For the third set of experiments (Table 4), in which different materials were coextruded together, similar results were obtained in that the ‘zig-zag’ instability was not observed with the wide die gap geometry. The layer ratio at which the interfacial instability was observed was dependent on the materials in each layer. For certain combinations, there was no observable interfacial instability for any flow ratio while other combinations showed flow instabilities at relatively high flows of the minor component when compared with the previous set of experiments. One of the most interesting observations in this set of experiments was made when the NA960 was coextruded with the NA345 (columns 5 and 6 in table 4. When the NA345 was the minor component, it exhibited a ‘zig zag’ instability at about 8 - 10 % but no ‘wave’ instability. However, when the NA960 was the minor component, only a ‘wave’ instability was observed starting at about the same flow ratio. This would support the theory that the two instabilities are somewhat independent of each other and should be investigated accordingly.
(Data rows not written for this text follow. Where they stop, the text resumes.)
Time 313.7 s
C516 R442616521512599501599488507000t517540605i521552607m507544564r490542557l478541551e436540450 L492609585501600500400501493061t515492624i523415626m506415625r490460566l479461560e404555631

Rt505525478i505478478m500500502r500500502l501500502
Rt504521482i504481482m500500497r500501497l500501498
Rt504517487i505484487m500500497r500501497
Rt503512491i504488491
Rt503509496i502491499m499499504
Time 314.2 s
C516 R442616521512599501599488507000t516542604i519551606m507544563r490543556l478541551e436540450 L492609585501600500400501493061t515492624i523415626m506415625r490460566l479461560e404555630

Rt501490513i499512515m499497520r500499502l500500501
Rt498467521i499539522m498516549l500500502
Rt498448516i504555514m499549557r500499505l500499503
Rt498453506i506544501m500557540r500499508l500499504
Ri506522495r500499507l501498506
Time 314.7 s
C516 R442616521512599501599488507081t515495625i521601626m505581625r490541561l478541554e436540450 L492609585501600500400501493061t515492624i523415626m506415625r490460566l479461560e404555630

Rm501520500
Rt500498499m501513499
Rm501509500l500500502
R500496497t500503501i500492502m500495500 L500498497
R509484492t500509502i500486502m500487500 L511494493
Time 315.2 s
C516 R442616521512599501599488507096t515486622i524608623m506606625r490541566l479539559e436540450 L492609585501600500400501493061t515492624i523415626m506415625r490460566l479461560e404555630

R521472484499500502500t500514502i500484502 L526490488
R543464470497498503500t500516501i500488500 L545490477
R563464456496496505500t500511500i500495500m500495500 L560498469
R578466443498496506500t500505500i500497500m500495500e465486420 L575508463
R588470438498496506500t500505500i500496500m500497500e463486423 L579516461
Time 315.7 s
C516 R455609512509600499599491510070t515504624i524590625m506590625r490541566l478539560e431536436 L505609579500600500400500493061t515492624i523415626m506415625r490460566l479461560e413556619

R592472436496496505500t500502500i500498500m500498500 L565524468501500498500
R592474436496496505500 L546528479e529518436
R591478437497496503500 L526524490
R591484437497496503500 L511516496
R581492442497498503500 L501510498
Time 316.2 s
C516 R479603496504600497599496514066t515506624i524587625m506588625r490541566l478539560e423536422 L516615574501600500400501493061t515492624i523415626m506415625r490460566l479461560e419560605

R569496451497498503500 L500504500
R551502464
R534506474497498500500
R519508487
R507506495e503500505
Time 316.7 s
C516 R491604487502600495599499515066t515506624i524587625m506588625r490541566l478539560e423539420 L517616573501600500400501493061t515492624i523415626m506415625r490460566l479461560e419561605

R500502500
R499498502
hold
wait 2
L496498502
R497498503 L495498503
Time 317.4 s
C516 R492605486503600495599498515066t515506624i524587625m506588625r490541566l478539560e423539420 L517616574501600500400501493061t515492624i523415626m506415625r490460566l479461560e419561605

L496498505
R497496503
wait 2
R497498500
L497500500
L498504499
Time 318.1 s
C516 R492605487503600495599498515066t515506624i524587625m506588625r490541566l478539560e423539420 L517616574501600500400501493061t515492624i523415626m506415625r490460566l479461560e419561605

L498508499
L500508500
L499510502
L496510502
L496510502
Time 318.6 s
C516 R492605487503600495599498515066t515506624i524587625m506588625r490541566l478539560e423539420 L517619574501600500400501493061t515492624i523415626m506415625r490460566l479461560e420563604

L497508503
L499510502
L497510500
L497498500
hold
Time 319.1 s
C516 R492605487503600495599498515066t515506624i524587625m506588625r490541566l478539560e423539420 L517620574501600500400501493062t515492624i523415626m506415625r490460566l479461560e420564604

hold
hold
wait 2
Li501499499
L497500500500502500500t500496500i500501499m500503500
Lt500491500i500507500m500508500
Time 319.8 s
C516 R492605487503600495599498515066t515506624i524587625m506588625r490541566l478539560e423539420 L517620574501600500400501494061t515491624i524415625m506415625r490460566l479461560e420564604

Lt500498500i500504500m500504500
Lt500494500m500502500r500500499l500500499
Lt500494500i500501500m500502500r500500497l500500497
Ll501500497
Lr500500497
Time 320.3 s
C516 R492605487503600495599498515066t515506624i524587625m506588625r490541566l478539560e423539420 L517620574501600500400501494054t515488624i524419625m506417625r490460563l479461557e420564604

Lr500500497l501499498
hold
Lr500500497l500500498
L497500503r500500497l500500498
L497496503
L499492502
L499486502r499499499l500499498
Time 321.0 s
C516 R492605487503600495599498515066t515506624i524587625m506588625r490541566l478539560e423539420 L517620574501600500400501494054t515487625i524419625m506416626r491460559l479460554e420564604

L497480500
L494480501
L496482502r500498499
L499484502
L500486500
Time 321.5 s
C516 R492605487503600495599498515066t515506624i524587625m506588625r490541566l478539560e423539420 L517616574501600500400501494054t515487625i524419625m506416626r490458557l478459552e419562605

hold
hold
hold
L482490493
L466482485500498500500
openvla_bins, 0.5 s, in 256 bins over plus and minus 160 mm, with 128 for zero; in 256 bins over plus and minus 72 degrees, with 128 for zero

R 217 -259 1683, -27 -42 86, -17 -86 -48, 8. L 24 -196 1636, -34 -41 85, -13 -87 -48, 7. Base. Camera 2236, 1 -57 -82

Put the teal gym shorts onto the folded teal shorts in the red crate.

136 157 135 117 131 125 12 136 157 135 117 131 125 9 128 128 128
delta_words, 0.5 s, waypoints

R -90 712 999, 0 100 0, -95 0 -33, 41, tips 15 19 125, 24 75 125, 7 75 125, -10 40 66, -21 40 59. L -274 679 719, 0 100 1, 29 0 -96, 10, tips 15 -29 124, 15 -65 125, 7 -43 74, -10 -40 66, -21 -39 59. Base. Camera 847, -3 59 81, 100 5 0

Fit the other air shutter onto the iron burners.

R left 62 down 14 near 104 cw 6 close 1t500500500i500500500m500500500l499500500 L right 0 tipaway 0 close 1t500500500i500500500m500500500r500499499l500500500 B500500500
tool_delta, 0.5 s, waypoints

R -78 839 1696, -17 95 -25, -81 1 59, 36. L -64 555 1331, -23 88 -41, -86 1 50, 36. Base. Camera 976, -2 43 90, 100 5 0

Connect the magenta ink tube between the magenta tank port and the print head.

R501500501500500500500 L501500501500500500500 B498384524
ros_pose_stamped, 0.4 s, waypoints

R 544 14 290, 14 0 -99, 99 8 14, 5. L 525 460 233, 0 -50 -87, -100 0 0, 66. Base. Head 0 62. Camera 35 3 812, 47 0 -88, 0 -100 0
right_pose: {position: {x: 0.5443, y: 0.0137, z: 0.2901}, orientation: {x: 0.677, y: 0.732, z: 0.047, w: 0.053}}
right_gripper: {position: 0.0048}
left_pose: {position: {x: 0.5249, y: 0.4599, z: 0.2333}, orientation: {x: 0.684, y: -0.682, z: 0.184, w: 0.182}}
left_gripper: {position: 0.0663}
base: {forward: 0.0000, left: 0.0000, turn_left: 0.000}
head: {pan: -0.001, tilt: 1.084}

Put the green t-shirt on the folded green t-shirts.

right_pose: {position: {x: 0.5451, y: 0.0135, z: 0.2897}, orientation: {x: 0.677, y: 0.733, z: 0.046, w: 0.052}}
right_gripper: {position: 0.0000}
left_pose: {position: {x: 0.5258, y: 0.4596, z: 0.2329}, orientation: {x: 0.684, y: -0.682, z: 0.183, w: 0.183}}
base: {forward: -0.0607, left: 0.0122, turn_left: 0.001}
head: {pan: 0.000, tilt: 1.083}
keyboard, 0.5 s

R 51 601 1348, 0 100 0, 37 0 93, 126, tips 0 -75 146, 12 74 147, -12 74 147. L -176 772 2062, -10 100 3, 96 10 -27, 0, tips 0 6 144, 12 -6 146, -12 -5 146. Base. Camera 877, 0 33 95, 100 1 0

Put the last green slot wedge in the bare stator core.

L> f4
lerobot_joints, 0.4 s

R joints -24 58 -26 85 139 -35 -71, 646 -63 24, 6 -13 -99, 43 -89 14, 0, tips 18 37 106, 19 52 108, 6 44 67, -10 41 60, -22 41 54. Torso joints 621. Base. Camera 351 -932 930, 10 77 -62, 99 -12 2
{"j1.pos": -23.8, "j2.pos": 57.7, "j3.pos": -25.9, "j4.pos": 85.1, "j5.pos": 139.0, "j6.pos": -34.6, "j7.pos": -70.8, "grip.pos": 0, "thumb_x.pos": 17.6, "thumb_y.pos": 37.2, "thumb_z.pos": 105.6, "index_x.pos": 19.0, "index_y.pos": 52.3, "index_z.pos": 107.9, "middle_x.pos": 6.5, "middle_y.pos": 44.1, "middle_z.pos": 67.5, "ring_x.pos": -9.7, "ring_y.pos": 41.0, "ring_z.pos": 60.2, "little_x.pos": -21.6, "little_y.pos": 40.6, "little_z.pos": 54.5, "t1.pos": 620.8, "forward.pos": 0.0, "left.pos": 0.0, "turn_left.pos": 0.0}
The observations made in this work indicate that the ‘wave’ type of interfacial instability occurs when the interface moves closer to the wall, however, there is still no explanation as to the reason for the interface to go unstable. What is the driving force? It stands to reason that the initial perturbation to the flow field must occur at the merge point of the two layers. Since the observations also indicate that the ‘wave’ type interfacial instability occurs more readily in broad MWD materials, it also stands to reason that the interfacial instability is influenced by the elastic properties of the materials only. However, since the extrusion of the same materials results in an instability, it is unlikely that the instability is due to elastic differences in the materials. It is more likely that the instability is due to the total deformation of the flow stream. This was investigated by comparing the average velocity of the individual layers before and after combining. A velocity ratio was calculated as follows:
Velocity ratio = Average Layer Velocity Prior to Combining / Average Layer Velocity After Combining
This was determined for the various flow rate ratios used in the experiments and plotted in Figures 3 and 4.
Figures 3 and 4 |
Figure 3 relates to the first set of experiments where the large channel (A) transported the minor component while Figure 4 represents the experiment in which the large channel (A) transported the major component. In both figures the same material, NA960, is used each layer. The graphs shows that the velocity ratio of the minor component increase dramatically as the percentage of the minor component gets smaller. In other words, the acceleration of the minor layer ,at the merge point, increases as the layer becomes thinner. However, there is a marked difference in velocity ratio at which the interfacial instability occurs for the first two sets of experiments. This difference is believed to be due to the orientation of the minor layer. In the first set of experiments the minor layer is always moving in the axial direction while in the second set of experiments, the minor layer is forced to turn from the radial direction to the axial direction. This results in an additional acceleration effect that is not accounted for in the simple calculation presented above. Regardless of the actual values, the minor layer does experience an increased acceleration or elongation as it becomes thinner. If the material is elongated too much at the merge point it will try and resist this deformation once it joins the other material. Whether it succeeds or not will depend on the relative viscoleastic properties of each stream. If the major layer has a higher resistance to deformation than the minor layer, than the flow field will be more stable than if the reverse situation were to exist. This of course is something that has been known for years by experienced coextrusion practitioners. What still remains to be determined is a method of quantifying the phenomenon. It is hoped that the data presented here will help all of us get closer to that goal.
Conclusions
The experiments performed in this study indicate broad MWD materials have a greater tendency to exhibit interfacial instability and that these interfacial instabilities are more due to layer ratio than processing conditions or die geometries. In contrast, materials with narrower MWDs tend to exhibit an interfacial instability which appears to be related to the stress at the interface and hence can be affected by whatever affects the interfacial stress. It is believed that the origin of the ‘wave’ type of interfacial instability is due to an extreme deformation of the minor layer at the merge point and that the viscoelastic properties of adjacent layers determine the instability development.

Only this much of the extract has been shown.